NEW YORK — Two years after the Million Man March filled Washington’s central mall with supporters of Louis Farrakhan, two Jewish protesters are suing the National Park Police.
Ronn Torossian and Moshe Maoz claim their civil rights were violated when police told them to leave the mall, tore signs from their hands, and searched one of them and removed papers from his pocket, their attorney said in an interview.
The pair was at the Oct. 16, 1995 march representing AMCHA — Coalition for Jewish Concerns, a Riverdale, N.Y.-based group led by Orthodox Rabbi Avi Weiss.
Attorney Gordon Pearson said the lawsuit would be filed this week in United States District Court for the District of Columbia.
Torossian, 23, and Maoz, 24, are seeking unspecified monetary damages, he said.
At the mall, they held signs reading “David Duke and Farrakhan: Two Sides of the Same Coin,” and “The Nation of Islam Is a Nation of Hate.”
Torossian said they were surrounded by 50 to 100 African-Americans, who at various times spat on them and shouted, “Hitler should have finished you off” and “We’re going to get you. Go home, Jew, go home.”
A National Park Police officer told them that they were inciting a riot and that they had to leave or else they would be arrested, he said.
“It’s despicable that they didn’t protect us,” Torossian said of the police. “They have an obligation to protect those who peacefully protest.”

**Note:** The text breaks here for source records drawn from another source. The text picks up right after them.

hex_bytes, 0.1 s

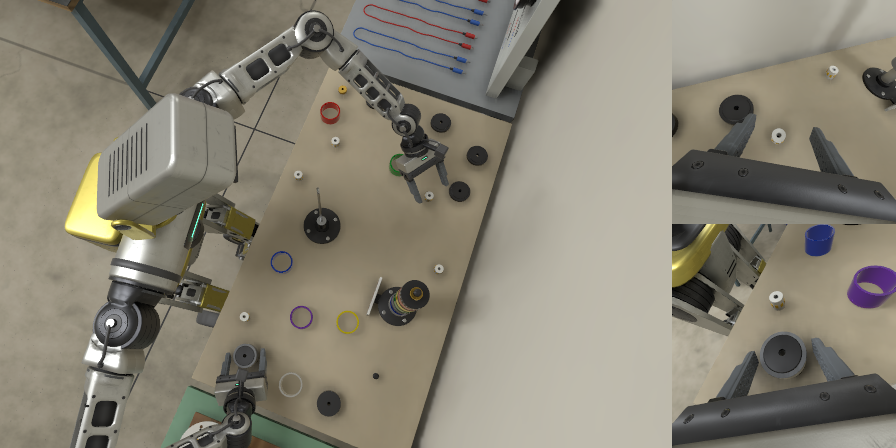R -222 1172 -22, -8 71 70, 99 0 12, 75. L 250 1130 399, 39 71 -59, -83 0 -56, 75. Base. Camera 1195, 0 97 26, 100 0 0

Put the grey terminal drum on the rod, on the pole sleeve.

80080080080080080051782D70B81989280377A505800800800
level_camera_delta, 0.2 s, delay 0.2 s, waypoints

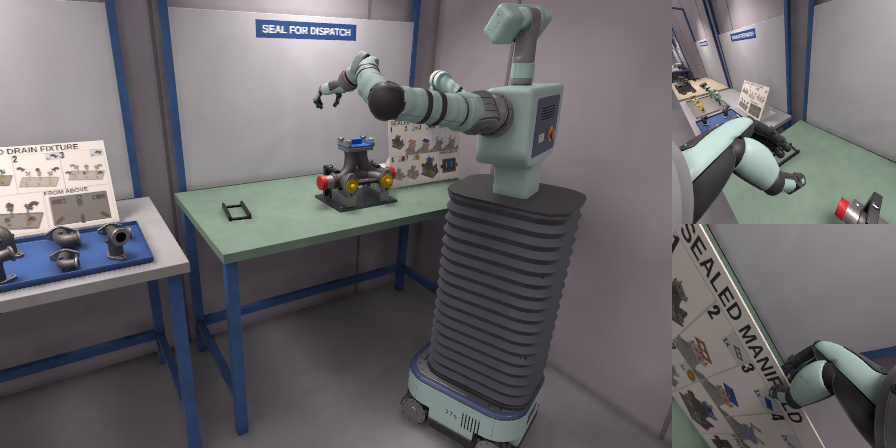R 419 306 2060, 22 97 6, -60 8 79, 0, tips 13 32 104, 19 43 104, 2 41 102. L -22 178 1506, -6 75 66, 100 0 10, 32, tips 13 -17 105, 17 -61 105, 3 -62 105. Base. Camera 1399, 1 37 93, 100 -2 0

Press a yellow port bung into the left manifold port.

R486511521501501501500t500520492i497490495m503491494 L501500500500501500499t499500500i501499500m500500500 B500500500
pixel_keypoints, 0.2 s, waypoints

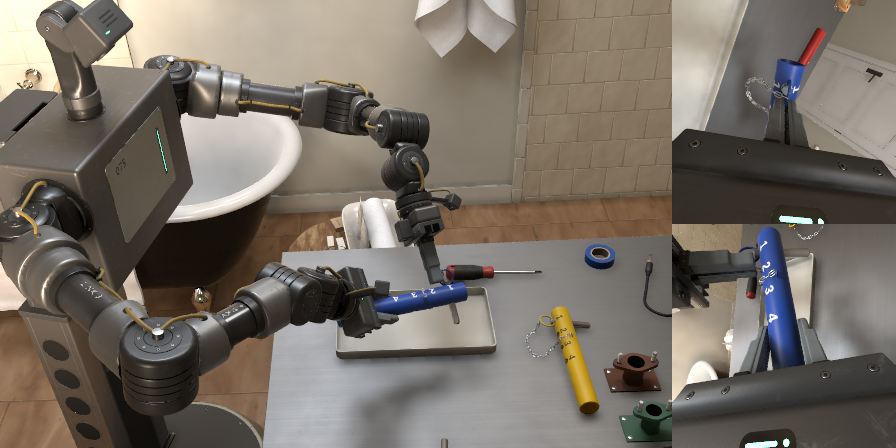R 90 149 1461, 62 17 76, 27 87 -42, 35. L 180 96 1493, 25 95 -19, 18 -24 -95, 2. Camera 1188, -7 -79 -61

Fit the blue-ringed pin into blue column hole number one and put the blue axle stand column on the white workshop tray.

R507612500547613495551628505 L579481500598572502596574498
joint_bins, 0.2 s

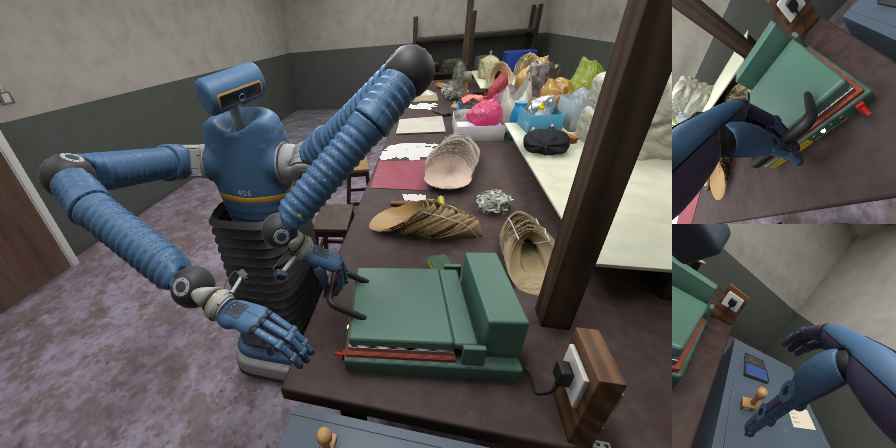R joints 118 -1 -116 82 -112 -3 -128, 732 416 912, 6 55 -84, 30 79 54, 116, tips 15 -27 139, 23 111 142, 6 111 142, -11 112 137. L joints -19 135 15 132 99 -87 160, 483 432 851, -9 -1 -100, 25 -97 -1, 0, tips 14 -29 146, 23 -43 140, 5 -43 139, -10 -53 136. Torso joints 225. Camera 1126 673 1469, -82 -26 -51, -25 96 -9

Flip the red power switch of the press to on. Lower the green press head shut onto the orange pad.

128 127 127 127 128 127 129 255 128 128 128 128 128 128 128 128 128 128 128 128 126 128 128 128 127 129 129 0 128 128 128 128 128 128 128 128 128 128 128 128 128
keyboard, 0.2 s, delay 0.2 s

The pair’s treatment “was a violation of their First and Fourth Amendment rights,” which permit free speech on public property and protect citizens from unreasonable search and seizure, Pearson said.
His firm is handling the case without charge at the request of the American Civil Liberties Union, which offered to help Torossian and Maoz after the march.
Maj. James McLaughlin, commander in charge of the hundreds of police officers on duty that day, said that he does not recall any report of the two men’s demonstration at the time.
But in responding to their account of what happened, McLaughlin, now the spokesman for the National Park Police, said: “Beyond [concern over an individual’s civil] rights is public safety, and we have to make sure we don’t have a riot on our hands. Any time we have a group which is going to cause a disruption, for their own safety we tell them to leave the area. If a skinhead or member of the Ku Klux Klan should show up somewhere we would remove them.”
In a separate legal action brought by Jewish protesters around Nation of Islam events, AMCHA’s Weiss is suing Howard University and a security guard.
Weiss claims that a security guard grabbed a sign from him and struck him on the hand while ordering him and four other protesters to stop their April 1994 demonstration outside a university auditorium where Nation of Islam leader Khalid Muhammad was appearing.
The case is scheduled to go to trial Nov. 19, also in the United States District Court for the District of Columbia. Weiss is seeking more than $100,000 in damages.